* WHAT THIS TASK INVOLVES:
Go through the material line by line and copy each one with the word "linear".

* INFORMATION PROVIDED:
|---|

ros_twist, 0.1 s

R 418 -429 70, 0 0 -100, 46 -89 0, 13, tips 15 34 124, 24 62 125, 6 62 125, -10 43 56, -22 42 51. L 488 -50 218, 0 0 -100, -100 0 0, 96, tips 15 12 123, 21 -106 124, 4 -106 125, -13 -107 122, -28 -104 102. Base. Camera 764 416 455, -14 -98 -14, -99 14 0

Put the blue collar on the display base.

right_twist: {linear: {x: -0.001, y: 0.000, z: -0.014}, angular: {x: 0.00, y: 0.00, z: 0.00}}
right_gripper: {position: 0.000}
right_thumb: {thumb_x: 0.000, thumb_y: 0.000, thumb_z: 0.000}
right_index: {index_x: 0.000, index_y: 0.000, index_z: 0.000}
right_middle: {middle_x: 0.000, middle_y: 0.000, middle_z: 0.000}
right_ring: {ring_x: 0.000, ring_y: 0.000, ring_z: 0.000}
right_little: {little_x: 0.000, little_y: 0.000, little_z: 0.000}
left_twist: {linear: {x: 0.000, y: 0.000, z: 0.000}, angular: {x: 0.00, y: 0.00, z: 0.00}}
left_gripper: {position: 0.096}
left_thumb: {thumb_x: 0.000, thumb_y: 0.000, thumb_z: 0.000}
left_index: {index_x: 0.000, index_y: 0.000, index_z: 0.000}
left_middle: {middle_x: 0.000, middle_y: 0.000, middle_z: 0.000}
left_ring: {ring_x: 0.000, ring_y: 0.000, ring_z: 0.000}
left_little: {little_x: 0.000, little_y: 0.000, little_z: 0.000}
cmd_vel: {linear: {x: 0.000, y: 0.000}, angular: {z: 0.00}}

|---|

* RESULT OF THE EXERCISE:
right_twist: {linear: {x: -0.001, y: 0.000, z: -0.014}, angular: {x: 0.00, y: 0.00, z: 0.00}}
left_twist: {linear: {x: 0.000, y: 0.000, z: 0.000}, angular: {x: 0.00, y: 0.00, z: 0.00}}
cmd_vel: {linear: {x: 0.000, y: 0.000}, angular: {z: 0.00}}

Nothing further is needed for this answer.